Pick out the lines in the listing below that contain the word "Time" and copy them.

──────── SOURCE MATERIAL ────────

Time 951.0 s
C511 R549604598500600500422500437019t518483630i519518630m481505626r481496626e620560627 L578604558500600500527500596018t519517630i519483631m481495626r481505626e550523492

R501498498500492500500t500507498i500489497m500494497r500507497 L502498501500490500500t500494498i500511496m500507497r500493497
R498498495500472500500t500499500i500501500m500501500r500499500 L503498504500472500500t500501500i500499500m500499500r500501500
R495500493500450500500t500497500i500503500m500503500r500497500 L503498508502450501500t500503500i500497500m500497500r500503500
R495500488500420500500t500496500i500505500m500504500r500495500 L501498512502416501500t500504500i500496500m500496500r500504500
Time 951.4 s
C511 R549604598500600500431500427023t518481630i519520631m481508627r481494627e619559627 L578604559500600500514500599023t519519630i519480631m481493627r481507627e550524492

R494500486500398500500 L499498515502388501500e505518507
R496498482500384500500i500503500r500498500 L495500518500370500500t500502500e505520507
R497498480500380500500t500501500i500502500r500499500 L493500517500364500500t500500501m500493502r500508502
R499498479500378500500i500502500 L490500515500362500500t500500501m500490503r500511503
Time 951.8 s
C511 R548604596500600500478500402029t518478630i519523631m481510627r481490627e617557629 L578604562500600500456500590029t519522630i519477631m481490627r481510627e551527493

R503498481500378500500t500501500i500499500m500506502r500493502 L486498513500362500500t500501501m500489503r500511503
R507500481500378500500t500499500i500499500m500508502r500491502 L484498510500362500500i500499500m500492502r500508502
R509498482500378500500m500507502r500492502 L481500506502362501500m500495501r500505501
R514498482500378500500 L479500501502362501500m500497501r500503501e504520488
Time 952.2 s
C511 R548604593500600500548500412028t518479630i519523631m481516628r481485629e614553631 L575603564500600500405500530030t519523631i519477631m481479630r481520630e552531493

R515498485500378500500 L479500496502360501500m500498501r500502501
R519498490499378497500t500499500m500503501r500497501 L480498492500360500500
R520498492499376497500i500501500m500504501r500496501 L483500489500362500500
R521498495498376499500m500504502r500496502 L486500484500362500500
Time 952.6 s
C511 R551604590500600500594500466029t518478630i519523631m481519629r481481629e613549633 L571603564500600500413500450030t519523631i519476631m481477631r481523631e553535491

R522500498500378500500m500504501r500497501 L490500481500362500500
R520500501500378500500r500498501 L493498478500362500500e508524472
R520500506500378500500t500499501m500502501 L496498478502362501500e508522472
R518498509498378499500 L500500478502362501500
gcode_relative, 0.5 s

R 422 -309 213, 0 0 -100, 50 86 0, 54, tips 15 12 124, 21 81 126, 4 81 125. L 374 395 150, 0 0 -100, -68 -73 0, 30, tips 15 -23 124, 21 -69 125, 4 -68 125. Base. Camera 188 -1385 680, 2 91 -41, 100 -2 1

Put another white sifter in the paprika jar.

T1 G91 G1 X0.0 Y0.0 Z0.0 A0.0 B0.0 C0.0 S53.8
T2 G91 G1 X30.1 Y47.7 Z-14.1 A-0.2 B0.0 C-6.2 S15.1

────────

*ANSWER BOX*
Time 951.0 s
Time 951.4 s
Time 951.8 s
Time 952.2 s
Time 952.6 s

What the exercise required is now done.